The functions of the accompanying code appear to be built as described. Kindergarten is on the receiving end of Jewel’s SQS requests. The others seem designed for tasks such as locating and joining known people to their tracking events. Synergy is designed to sync this tracking data with the Saga ad tracking platform, to “close the loop” and potentially refine Facebook ad targeting with knowledge about specific users’ behavior on Jewel-equipped websites.
Did a voter read just one page and leave? Did they view several pages? Did they donate to a candidate? Given the ability Saga grants to target individuals and specific locations with ads, it is not out of the question for ad campaign administrators to use this technology to attempt to sway views on issues or to push susceptible voters deeper toward a given ideology based on their behaviors online and, perhaps, in the real world.
Thus far, it is certain that the software in these projects represents a sophisticated effort to run highly targeted political ad campaigns addressed toward very specific groups of users and even individuals.

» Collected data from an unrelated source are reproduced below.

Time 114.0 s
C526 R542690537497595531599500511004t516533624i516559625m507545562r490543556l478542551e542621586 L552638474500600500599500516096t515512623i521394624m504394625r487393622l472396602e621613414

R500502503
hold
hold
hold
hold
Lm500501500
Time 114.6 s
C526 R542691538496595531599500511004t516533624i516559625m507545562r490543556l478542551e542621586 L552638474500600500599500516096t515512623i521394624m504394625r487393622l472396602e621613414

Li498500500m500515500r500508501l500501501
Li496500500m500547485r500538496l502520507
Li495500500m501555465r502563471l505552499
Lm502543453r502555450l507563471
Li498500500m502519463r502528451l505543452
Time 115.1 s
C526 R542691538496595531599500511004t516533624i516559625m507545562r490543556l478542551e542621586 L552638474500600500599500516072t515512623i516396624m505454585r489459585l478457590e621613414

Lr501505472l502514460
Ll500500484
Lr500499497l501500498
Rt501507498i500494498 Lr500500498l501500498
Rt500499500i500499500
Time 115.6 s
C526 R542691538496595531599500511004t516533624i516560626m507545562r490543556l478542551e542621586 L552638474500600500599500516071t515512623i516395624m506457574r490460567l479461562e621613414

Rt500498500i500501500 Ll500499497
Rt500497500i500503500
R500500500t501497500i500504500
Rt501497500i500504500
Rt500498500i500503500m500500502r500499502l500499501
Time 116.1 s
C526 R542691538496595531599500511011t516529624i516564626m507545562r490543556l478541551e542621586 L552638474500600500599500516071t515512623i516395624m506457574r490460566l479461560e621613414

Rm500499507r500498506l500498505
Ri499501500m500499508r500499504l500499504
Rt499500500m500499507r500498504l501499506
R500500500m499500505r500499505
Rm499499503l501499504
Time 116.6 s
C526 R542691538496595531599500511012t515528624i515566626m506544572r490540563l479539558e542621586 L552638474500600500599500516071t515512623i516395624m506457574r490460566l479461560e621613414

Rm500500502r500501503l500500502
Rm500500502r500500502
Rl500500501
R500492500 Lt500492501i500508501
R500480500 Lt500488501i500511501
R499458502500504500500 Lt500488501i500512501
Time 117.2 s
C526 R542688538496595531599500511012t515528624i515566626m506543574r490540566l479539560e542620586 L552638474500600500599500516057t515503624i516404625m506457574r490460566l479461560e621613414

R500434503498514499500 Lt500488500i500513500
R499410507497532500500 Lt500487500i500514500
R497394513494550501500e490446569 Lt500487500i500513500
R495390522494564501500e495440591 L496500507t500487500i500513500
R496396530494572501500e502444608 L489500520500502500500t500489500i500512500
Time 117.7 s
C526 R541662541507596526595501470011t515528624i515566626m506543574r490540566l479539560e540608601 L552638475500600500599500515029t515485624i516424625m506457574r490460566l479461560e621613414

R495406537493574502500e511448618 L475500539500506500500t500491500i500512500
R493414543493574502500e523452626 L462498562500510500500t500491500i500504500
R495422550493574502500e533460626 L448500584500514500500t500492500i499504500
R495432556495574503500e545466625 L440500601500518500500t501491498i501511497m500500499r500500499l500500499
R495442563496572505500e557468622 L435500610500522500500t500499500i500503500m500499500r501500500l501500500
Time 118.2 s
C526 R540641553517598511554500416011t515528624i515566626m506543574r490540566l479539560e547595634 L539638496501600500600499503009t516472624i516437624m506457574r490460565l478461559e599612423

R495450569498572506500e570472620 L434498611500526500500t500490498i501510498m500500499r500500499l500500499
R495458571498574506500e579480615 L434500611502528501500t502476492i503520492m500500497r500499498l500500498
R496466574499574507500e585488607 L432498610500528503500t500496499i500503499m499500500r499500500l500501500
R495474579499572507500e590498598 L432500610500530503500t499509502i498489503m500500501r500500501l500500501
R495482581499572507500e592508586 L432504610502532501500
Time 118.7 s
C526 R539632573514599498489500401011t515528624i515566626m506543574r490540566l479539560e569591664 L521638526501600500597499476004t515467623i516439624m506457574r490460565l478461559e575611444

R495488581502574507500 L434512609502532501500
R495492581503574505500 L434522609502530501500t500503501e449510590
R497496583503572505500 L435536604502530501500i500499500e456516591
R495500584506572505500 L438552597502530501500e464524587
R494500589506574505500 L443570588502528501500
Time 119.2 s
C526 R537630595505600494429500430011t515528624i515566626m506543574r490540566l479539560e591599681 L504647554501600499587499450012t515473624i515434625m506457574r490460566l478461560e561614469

While stories reported by outlets like the New York Times have covered what data Facebook collects on users, Monarch and Saga do not contain such user data. Rather, both Monarch and Saga function like something akin to homing missiles: they need input in order to work. In this repository, we have the tools exposed, but without the knowledge of what targets they may have been deployed against, and what they might have found. What is clear is that these tools can use data to target ads, collecting information on the user engagement with those ads to further refine ad targeting and improve performance.
Misconfigurations are an internal problem that emanate from within the IT infrastructure of any enterprise; no hacker is necessary for massive damage to occur to digital systems and stored data. And the problem is pervasive, with Gartner estimating anywhere from 70% to 99% of data breaches result not from external, concerted attacks, but from internal misconfiguration of the affected IT systems.